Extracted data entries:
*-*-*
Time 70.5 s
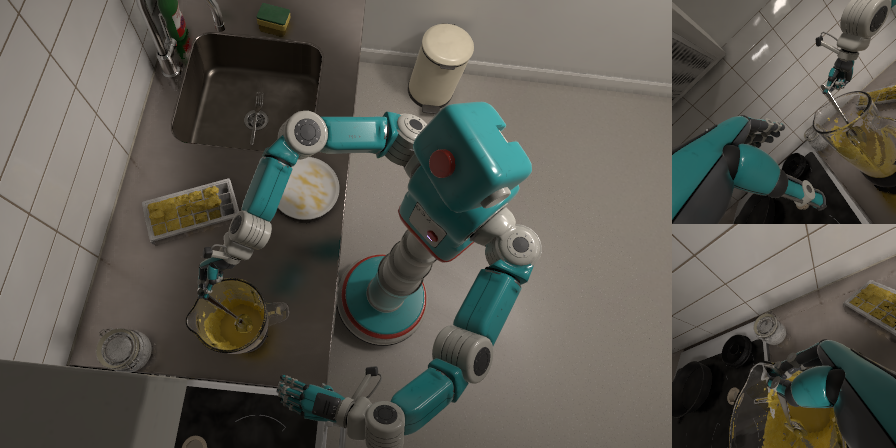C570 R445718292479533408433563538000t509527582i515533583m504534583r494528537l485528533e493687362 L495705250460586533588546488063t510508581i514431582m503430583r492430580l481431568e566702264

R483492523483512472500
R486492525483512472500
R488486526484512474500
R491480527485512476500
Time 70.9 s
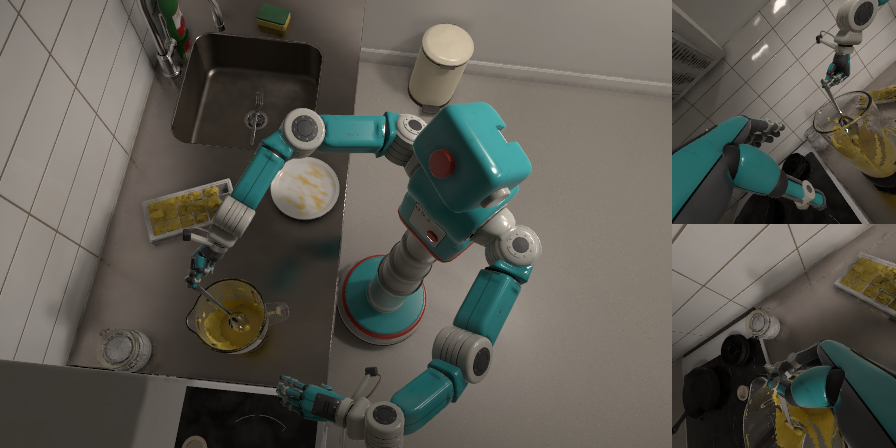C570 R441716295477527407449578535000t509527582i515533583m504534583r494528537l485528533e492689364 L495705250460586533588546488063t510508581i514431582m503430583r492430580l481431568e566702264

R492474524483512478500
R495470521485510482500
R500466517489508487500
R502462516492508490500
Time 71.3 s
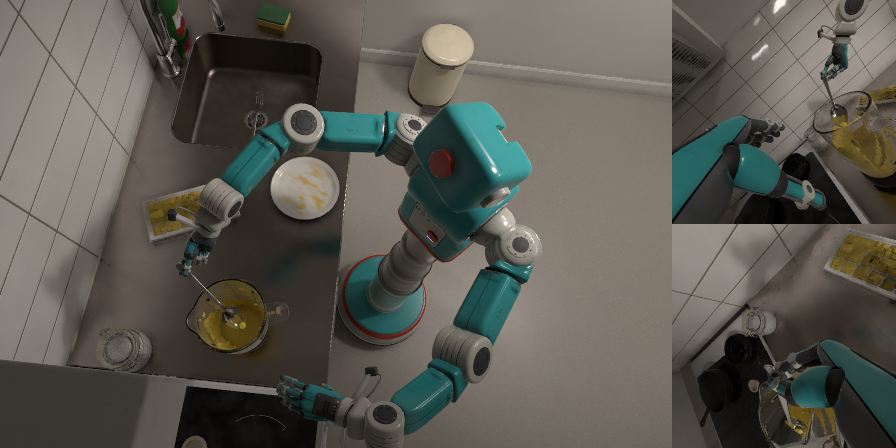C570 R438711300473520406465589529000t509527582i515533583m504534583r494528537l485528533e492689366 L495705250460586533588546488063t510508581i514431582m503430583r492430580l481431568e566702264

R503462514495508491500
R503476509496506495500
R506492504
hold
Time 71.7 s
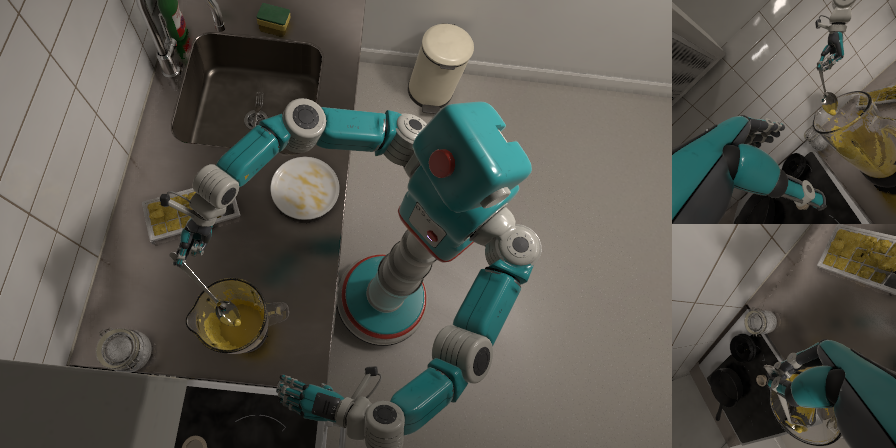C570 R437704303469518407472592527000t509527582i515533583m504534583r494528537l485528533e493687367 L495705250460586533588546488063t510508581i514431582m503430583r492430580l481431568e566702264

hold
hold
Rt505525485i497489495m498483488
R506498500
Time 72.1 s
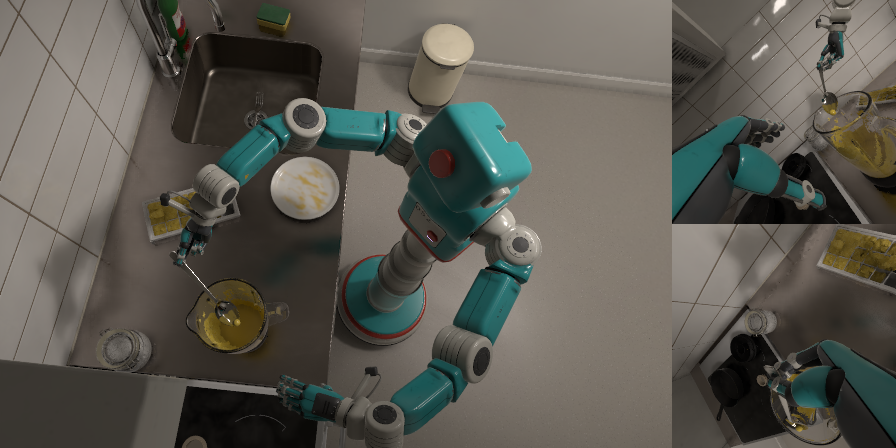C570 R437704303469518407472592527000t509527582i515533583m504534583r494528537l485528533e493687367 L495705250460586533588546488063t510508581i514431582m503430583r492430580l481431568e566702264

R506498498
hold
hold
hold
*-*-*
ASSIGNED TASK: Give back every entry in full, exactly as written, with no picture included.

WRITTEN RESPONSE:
Time 70.5 s
C570 R445718292479533408433563538000t509527582i515533583m504534583r494528537l485528533e493687362 L495705250460586533588546488063t510508581i514431582m503430583r492430580l481431568e566702264

R483492523483512472500
R486492525483512472500
R488486526484512474500
R491480527485512476500
Time 70.9 s
C570 R441716295477527407449578535000t509527582i515533583m504534583r494528537l485528533e492689364 L495705250460586533588546488063t510508581i514431582m503430583r492430580l481431568e566702264

R492474524483512478500
R495470521485510482500
R500466517489508487500
R502462516492508490500
Time 71.3 s
C570 R438711300473520406465589529000t509527582i515533583m504534583r494528537l485528533e492689366 L495705250460586533588546488063t510508581i514431582m503430583r492430580l481431568e566702264

R503462514495508491500
R503476509496506495500
R506492504
hold
Time 71.7 s
C570 R437704303469518407472592527000t509527582i515533583m504534583r494528537l485528533e493687367 L495705250460586533588546488063t510508581i514431582m503430583r492430580l481431568e566702264

hold
hold
Rt505525485i497489495m498483488
R506498500
Time 72.1 s
C570 R437704303469518407472592527000t509527582i515533583m504534583r494528537l485528533e493687367 L495705250460586533588546488063t510508581i514431582m503430583r492430580l481431568e566702264

R506498498
hold
hold
hold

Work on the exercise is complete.